All images in the mood boards have been taken from magazines or leaflets (I keep massive boxes of clippings, postcards and pages I have torn out to riffle through!)
Friday, 4 June 2010
What a wonderful half term holiday - full of sun, sea, good food and photography. Pretty much my idea of perfect!
This outfit was an interesting exercise in restraint - notice my lack of accessories. Now, as any long time readers of my blog might recognize this is pretty unusual for me. No hats, gloves, necklaces, rings, bracelets or bags? Rather a challenge in minimalism! Some people's comfort zone might be a favourite pair of jeans. Mine is a string or two of faux pearls or a vintage pendant!
However, with the vibrant colour of this jumper it just didn't really need embellishment. I bought it in a charity shop during winter, and have found it to be a great, versatile piece. It works nicely with either jeans, a crocheted shirt, loafers and silk scarf tied in my hair (my idea of 'dressing down') or as shown here, with a lace dress.
The lace dress underneath is (of course) also from a charity shop. I like the slightly scalloped edge at the bottom, and the dusky pink layer underneath.
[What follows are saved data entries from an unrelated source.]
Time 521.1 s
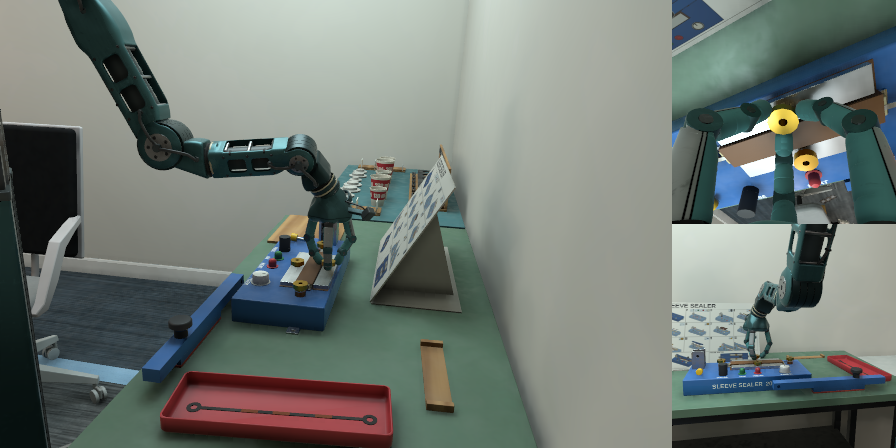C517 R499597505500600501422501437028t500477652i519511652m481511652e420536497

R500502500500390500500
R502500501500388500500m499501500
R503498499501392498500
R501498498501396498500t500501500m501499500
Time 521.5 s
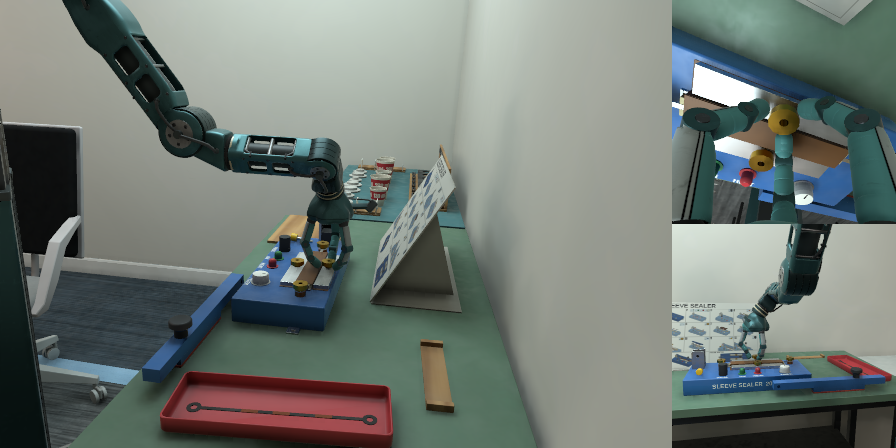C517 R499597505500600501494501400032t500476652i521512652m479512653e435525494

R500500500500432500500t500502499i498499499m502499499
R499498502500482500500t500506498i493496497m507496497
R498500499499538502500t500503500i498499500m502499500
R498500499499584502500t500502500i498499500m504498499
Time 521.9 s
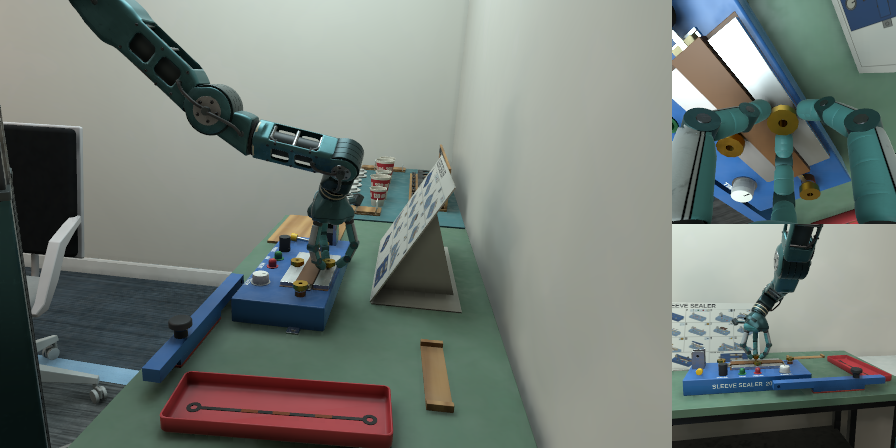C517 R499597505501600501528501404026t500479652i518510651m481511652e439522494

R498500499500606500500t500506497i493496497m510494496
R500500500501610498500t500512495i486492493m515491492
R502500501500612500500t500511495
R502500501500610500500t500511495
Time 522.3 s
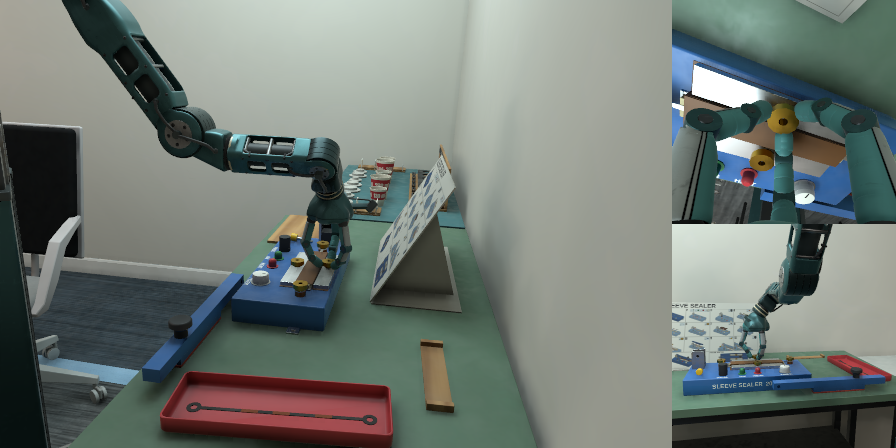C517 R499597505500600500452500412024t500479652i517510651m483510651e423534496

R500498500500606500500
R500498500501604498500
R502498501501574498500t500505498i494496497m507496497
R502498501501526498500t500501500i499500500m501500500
You might recognize it from my last post with the gorgeous Zoe (Forgotten dressing up box). It just happens to work rather well under cosy jumpers!
I cinched it with a thrifted Tommy Hilfiger belt - notice the visible stitching detail around the edge. (Well, there had to be a little detail somewhere!) The wedges were also from my favourite little boutique.. Can you guess where? Another charity shop! (Well I never..)
Altogether, this outfit probably cost about £12.
My mum took these photos in a gorgeous wood while we were on holiday with friends. We found a lovely old gnarled tree which provided great framing for the majority of shots!
While they were busy wild swimming in a river and being attacked by midges, we loitered among the trees. However, I managed lots of dips in the bracing welsh sea. Nothing like plunging into a mountain waterfall or crashing waves to give you an adrenaline rush!
Thank you for all your lovely comments and birthday wishes on my last post, they were much appreciated!